I will be creating a lot of changes to a file so I thought that I will create method which will return PrintWriter object on which I could do changes by executing writer.prinln("text");

private static PrintWriter WriteToFile() {

     PrintWriter out = null;
      BufferedWriter bw = null;
      FileWriter fw = null;
      try{
         fw = new FileWriter("smrud.txt", true);
         bw = new BufferedWriter(fw);
         out = new PrintWriter(bw);
//           out.println("the text");
         return out;
      }
      catch( IOException e ){
          return null;
      }
      finally{
         try{
            if( out != null ){
               out.close(); // Will close bw and fw too
            }
            else if( bw != null ){
               bw.close(); // Will close fw too
            }
            else if( fw != null ){
               fw.close();
            }
            else{
               // Oh boy did it fail hard! :3
            }
         }
         catch( IOException e ){
            // Closing the file writers failed for some obscure reason
         }
      }
}

So in my main method I'm calling this method

PrintWriter writer = WriteToFile();

Then I'm making changes

 writer.println("the text2");

and I'm closing writer to save changes to disk:

 writer.close();

Unfortunately I don't see any changes.

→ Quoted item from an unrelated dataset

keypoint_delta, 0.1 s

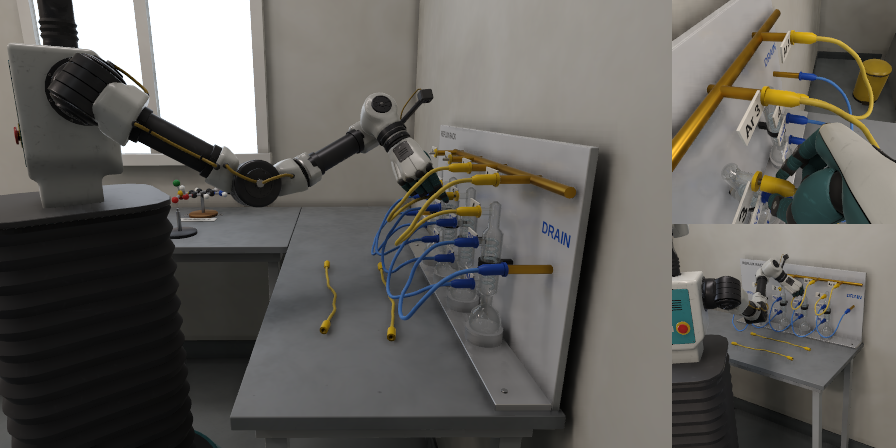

When I put changes inside WriteToFile() method then I see the changes:

private static void WriteToFile() {

     PrintWriter out = null;
      BufferedWriter bw = null;
      FileWriter fw = null;
      try{
         fw = new FileWriter("smrud.txt", true);
         bw = new BufferedWriter(fw);
         out = new PrintWriter(bw);
         out.println("the text");
      }
      catch( IOException e ){
         // File writing/opening failed at some stage.
      }
      finally{
         try{
            if( out != null ){
               out.close(); // Will close bw and fw too
            }
            else if( bw != null ){
               bw.close(); // Will close fw too
            }
            else if( fw != null ){
               fw.close();
            }
            else{
               // Oh boy did it fail hard! :3
            }
         }
         catch( IOException e ){
            // Closing the file writers failed for some obscure reason
         }
      }




}

But this method open FileWriter, BufferedWriter and PrintWriter every time it will be executed and I wanted to avoid that by returning PrintWriter to main method and then executing writer.println("text"); and after some time close it by writer.close(); but this don't work.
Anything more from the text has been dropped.